La Bataille d’Ucello est retransmise depuis l’immense salle du Louvre où défilent des milliers de visiteurs, s’interposant devant l’œuvre. Des trois scènes peintes par Ucello, celle du Louvre a la particularité d’être un moment suspendu. Encore assemblée, l’armée s’apprête à la mêlée.
Le cliquetis des lances qui s’entrecroisent et le frémissement des sabots résonnent. C’est ce bruit de la guerre que Sarkis tient éparpillé dans la caisse de bois déposée au pied de l’image vidéo. Une véritable mêlée de bandes sonores de Wagner et Schoenberg prête son écho muet au bruit imaginaire de la bataille. Le néon rose qui gît au milieu, «Leidchatz» (trésor de souffrance), est un débris d’une installation réalisée par Sarkis pour commémorer le bicentenaire de Valmy.

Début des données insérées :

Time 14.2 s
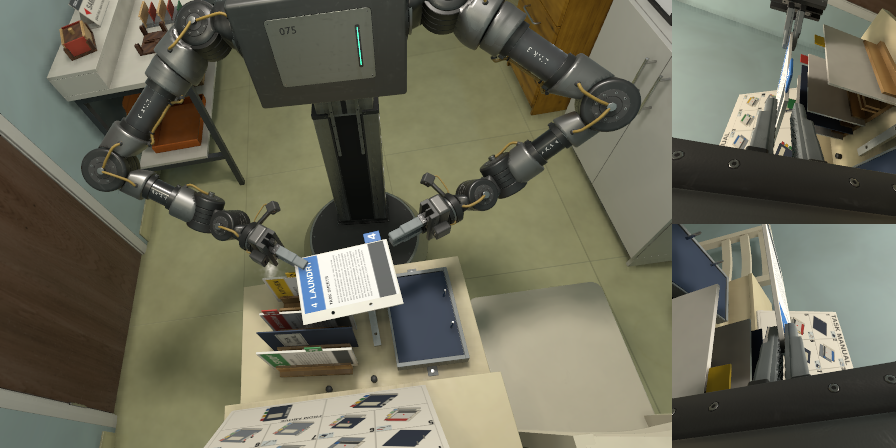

En lieu et place de la vidéo attendue du Cri de Munch, est projeté un film réalisé par Sarkis, Au commencement, l’œil de Munch. Un pinceau, trempé dans une aquarelle rouge, plonge sa pointe dans un bol d’eau: les filets de couleur s’assemblent en cercles concentriques. Les volutes initiales constituent progressivement l’image d’un œil, et reprennent les ondes qui ébranlent le tableau de Munch. L’œuvre n’ayant pu être filmée, Sarkis montre directement l’image qu’elle a produit sur son œil, indélébile.
Cette image d’œil supplante le défaut d’image également à un autre niveau : atteint d’une maladie rétinienne, Munch a peint ses tableaux les plus abstraits à partir des visions de sa rétine malade. L’impossibilité de montrer le Cri est donc dans le droit fil des difficultés à voir rencontrées par Munch lui-même.

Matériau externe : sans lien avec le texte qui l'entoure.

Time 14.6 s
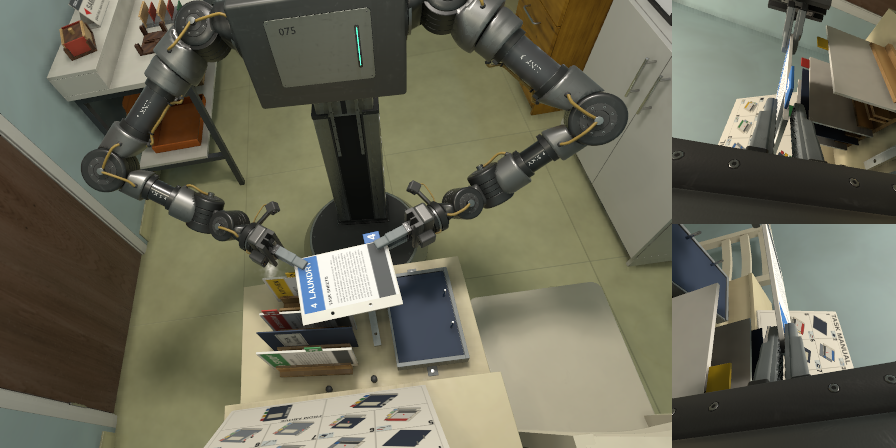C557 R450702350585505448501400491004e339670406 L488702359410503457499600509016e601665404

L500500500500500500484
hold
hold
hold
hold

La dernière œuvre, Sommeil abandonné coloré, fait écho au Block Beuys, cette installation étirée sur sept pièces dans le musée de Darmstadt, qui rassemble une série de 270 objets. L’étagère de feutrines colorées présentée par Sarkis reprend l’un des éléments du Werkkomplex, en lui ajoutant les panneaux de feutre, le matériau de prédilection de Joseph Beuys.
L’ensemble de l’exposition rend hommage aux dispositifs de Beuys, élargissant à l’art à tous les stades de la perception.

Toutes ces rencontres font de l’exposition la réalisation du musée imaginaire de Sarkis, où les œuvres ignorent les murs de pierre des musées et la répartition figée par la chronologie. Le Louvre accueille ainsi dans son antre une installation proprement contemporaine, caisse de résonance où viennent vibrer les œuvres.

Sarkis
— Leidschatz, 1992-2007. Installation. Caisse dorée type caisse d’oeuvre avec néons cassés, bandes magnétiques, néon rose, transformateur. Collection de l’artiste.
— Au Commencement, L’Oeil de Munch, 2006. Vidéo, projection, lecteurs, 2 minutes.
— Au Commencement, Le Toucher, 2005. Installation vidéo, 6 vidéo couleur, écran, lecteurs, bois de tilleul. Collection Fnac.